Yo miraba al sol y a mi padre alternativamente.
Cada vez veía todo con menos claridad. Me dolía la cabeza de pensar en lo que
me acababa de contar.
-Vuelve al atardecer para que te cuente la
parte importante.
Y aunque lo que acababa de oír ponía patas
arriba la visión que yo tenía del mundo, enseguida eché a correr y se me
olvidaron todos mis problemas. Y mientras corría, atardeció. Volví junto a mi
padre.
-El farolillo está a punto de tocar tierra
–dijo sin más, sin necesidad de recapitular todo lo hablado anteriormente-.
Ahí, en ese cabo, en el extremo norte de la bahía. Allí hay otro japonés que se
encarga de recoger el farolillo y llevarlo de nuevo a Japón para que puedan
reutilizarlo más adelante. Por desgracia, no siempre puede hacerlo.
-¿Por qué?
-Porque en Japón, al ser una isla, apenas hay
árboles. Crecen mucho en primavera, así que en verano es cuando tienen más
madera. Por eso el “Sol” calienta más. Y como ese fuego dura más, pueden lanzarlo
más lejos y que esté volando más tiempo.
»Pero a medida que avanza el verano, la madera
escasea. Los farolillos siguen calentando mucho, pero tienen que volar durante
menos tiempo. Por eso los días son más cortos. Y por eso en vez de caer allí,
sobre ese cabo, empiezan a caer directamente al mar.

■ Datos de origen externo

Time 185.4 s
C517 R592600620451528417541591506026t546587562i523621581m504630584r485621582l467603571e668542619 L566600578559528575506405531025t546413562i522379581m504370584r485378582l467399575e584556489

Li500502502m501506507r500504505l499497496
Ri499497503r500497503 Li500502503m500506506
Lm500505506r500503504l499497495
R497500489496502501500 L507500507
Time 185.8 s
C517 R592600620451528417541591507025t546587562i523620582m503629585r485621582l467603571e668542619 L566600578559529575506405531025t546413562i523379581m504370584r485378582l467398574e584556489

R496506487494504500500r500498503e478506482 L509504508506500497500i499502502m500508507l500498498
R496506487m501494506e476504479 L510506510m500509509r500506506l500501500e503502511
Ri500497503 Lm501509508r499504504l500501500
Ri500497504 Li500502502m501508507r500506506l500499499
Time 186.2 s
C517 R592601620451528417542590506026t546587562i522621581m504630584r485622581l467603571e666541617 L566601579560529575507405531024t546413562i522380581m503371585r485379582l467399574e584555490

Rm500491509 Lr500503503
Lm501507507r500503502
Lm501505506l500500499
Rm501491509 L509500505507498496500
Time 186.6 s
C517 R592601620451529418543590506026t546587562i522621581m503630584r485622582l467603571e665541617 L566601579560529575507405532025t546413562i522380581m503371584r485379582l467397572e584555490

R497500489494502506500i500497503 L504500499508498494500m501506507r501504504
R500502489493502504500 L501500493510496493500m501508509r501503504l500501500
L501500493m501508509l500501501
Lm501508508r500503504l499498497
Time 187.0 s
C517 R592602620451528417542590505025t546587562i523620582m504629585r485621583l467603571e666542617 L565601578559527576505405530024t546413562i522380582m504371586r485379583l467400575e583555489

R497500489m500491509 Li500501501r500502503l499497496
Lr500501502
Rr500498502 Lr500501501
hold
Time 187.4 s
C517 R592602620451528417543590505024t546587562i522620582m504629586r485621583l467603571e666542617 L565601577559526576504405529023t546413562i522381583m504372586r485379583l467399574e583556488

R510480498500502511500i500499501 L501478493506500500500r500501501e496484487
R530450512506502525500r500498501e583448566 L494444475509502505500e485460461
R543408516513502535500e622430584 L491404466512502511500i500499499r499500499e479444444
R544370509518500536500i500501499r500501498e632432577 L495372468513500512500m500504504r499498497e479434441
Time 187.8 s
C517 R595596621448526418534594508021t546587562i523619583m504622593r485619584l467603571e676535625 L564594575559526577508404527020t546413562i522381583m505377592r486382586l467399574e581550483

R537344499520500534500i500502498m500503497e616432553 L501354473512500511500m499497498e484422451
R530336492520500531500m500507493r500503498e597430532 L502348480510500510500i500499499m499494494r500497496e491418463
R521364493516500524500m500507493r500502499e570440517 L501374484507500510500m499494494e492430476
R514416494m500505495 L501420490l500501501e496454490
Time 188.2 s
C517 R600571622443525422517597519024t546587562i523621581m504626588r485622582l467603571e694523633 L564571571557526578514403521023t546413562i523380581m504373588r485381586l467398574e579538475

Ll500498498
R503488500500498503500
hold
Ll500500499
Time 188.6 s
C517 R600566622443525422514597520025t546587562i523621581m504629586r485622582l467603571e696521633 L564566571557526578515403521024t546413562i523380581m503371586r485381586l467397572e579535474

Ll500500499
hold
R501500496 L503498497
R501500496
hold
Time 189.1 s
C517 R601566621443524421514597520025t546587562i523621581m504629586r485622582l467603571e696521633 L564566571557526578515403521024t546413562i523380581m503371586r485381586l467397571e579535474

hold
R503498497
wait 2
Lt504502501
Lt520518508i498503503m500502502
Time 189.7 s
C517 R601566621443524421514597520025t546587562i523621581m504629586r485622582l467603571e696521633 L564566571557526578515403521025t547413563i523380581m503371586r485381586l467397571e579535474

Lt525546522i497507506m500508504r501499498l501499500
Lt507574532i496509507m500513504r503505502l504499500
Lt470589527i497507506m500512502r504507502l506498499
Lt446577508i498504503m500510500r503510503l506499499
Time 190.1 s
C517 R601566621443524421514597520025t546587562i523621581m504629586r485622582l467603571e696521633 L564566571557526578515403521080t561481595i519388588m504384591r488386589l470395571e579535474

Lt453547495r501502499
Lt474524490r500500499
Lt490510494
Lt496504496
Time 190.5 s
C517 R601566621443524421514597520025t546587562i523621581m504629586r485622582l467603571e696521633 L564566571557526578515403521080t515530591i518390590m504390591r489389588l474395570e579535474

Ahora que lo decía, era cierto que a finales
del verano el sol se ponía hacia el centro de la bahía, hundiéndose
directamente en el mar.
-No: no se hunden –me dijo mi padre cuando se
lo comenté-. Se apagan. Flotan en el mar. Cientos de miles de farolillos
flotando en la entrada de la bahía. Y como el japonés que los recoge no tiene
barco propio, casi nunca puede salir a buscarlos.
-Si hay tantos farolillos en el mar, ¿cómo es
que nunca he visto ninguno?
-Oh, los has visto. Lo que pasa es que cuando
caen, se dañan. Suelen chocar contra las rocas y la mitad de la esfera queda
hecha jirones. Tiras –aclaró innecesariamente, y movió todos los dedos como si
fuera un pianista sin articulaciones en las falanges-. Y cuando llegan a la
orilla, la gente tiene mucho cuidado de no tocarlos para que no se les irrite
la piel por culpa de los restos de combustible con el que prenden el fuego.
El farolillo anaranjado acababa de tomar tierra
a lo lejos. Una bonita puesta de sol. Un aborto de medusa.